由此,令${\mathit{\pmb{\theta}} ^{\rm{T}}} = \left[ {{{\bar y}_1},{{\bar y}_2}, \ldots ,{{\bar y}_N}} \right]{\rm{ = }}\left[ {{\theta _1},{\theta _2}, \ldots ,{\theta _N}} \right]$$\zeta \left( x \right) = {\left[ {{\zeta _1}\left( x \right), {\zeta _2}\left( x \right), \ldots , {\zeta _N}\left( x \right)} \right]^{\rm{T}}}$,则模糊逻辑系统(3)可进一步表示为:

$ y(x) = {\mathit{\boldsymbol{\theta }}^{\rm{T}}}\zeta (x) $ (5)

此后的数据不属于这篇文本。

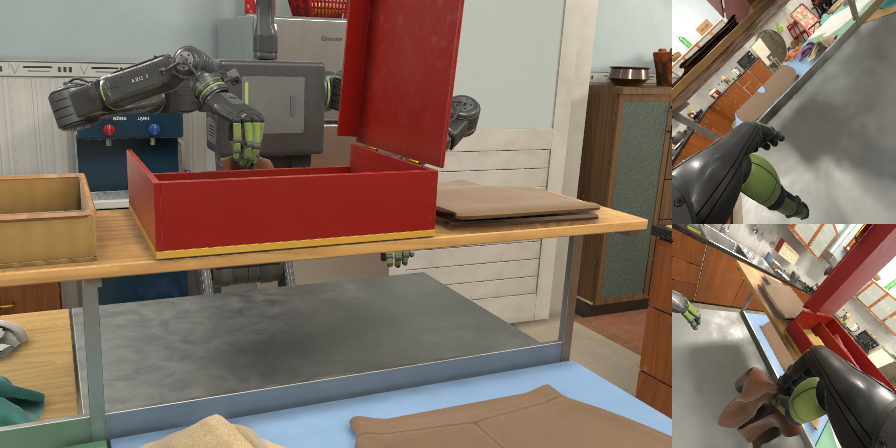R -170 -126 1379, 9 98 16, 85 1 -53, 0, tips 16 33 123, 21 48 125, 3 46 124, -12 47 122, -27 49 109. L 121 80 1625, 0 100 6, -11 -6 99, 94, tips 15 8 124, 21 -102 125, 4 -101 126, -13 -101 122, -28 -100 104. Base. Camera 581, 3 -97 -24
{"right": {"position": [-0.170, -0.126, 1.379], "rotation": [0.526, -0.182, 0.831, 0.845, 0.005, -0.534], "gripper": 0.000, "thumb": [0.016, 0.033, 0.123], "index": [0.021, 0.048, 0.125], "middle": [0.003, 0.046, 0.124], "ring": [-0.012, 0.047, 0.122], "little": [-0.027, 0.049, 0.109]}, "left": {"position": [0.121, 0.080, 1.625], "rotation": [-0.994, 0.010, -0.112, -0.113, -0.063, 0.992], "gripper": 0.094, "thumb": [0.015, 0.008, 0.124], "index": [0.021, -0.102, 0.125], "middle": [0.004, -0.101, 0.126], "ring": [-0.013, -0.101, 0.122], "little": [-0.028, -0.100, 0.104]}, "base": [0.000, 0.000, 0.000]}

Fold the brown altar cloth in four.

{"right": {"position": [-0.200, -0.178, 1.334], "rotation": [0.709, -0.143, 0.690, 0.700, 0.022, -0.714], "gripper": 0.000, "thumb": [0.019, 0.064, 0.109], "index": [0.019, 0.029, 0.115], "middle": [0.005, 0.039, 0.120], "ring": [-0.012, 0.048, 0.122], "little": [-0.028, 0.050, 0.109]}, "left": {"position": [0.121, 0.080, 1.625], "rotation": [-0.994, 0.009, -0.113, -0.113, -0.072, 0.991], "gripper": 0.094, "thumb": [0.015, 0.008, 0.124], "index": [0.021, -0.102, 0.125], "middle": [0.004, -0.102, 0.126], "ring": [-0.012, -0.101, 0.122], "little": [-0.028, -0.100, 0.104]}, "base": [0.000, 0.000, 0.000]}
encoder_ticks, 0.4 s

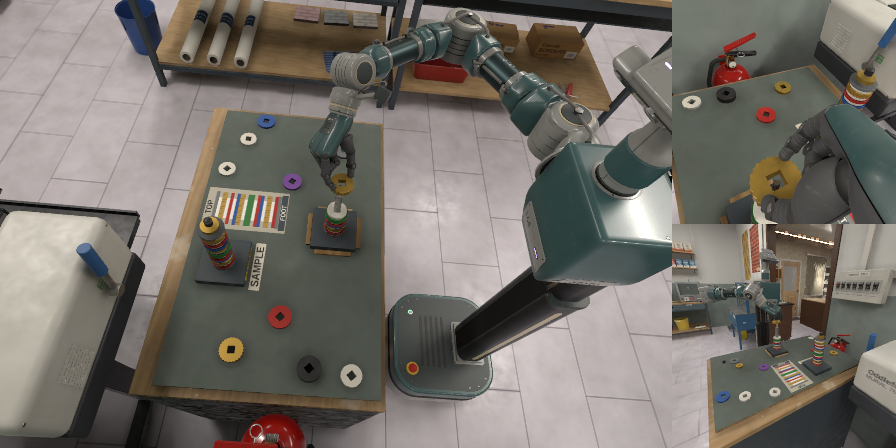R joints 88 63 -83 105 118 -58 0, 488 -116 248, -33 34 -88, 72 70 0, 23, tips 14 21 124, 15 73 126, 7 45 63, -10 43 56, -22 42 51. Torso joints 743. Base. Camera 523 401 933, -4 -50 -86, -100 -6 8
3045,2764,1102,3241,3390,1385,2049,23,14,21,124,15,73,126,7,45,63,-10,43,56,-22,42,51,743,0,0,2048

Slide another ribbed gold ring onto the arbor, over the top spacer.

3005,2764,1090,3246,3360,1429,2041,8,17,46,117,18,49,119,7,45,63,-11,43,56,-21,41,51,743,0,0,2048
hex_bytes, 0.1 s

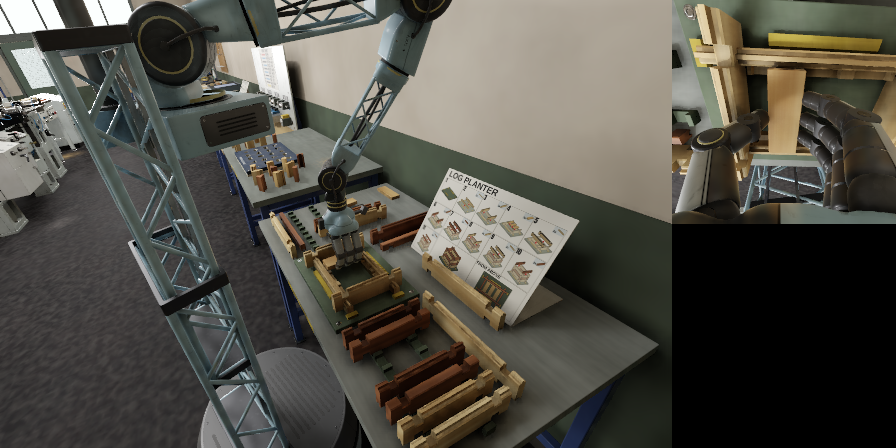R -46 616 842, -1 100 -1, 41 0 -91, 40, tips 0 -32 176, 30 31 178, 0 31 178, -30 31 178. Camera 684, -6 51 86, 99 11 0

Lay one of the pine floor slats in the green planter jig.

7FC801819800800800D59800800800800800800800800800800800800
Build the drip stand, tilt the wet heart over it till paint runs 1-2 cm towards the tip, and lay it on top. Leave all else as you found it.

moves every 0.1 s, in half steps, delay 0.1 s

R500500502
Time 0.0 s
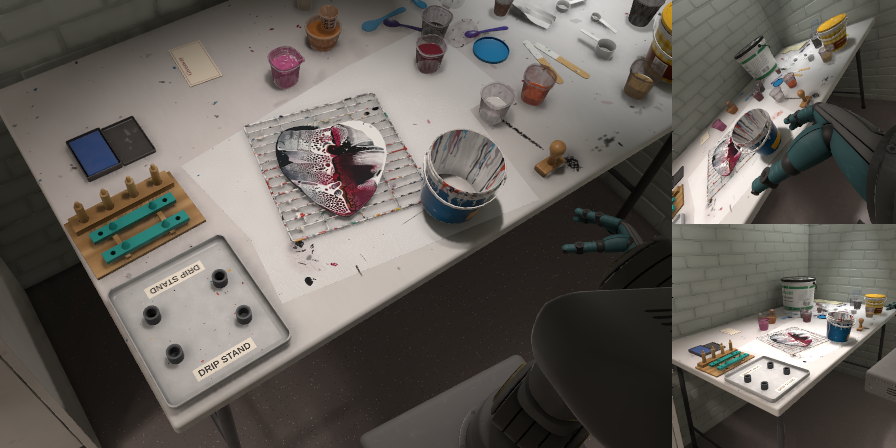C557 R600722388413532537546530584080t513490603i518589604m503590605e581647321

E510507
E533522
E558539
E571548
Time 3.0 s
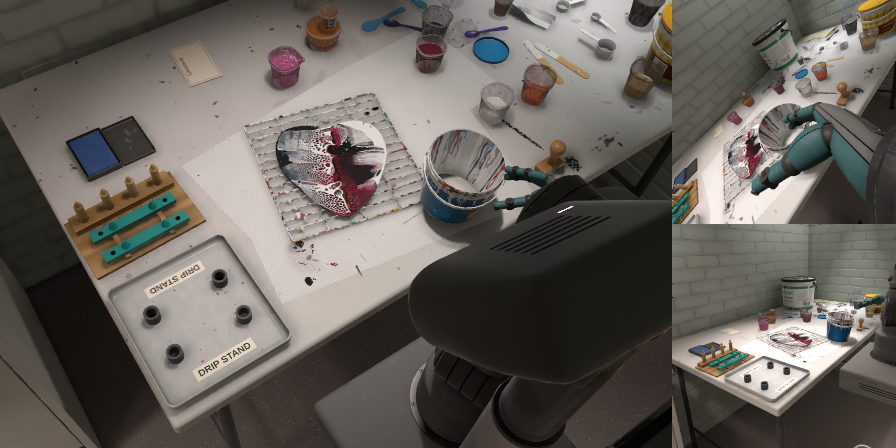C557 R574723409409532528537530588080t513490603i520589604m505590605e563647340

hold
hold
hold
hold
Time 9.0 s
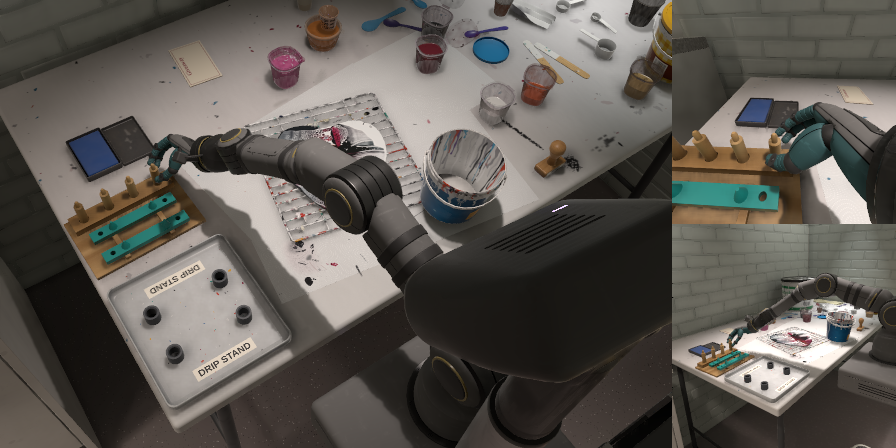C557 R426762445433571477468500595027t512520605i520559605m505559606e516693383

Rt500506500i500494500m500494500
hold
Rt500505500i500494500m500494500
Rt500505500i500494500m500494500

引理1[10]   f(x)是定义在闭集Ω内的连续函数,对任意给定的常数ε>0,则存在一个模糊逻辑系统(5),使得:

$ \mathop {\sup }\limits_{x \in U} \left| {f(x) - {\mathit{\boldsymbol{\theta }}^{\rm{T}}}\zeta (x)} \right| \le \varepsilon $ (6)

基于引理1,函数f(x)可表示为[11]

$ f(x) = {\mathit{\boldsymbol{\theta }}^{*{\rm{T}}}}\zeta (x) + \mathit{\boldsymbol{\varepsilon }}(x) $ (7)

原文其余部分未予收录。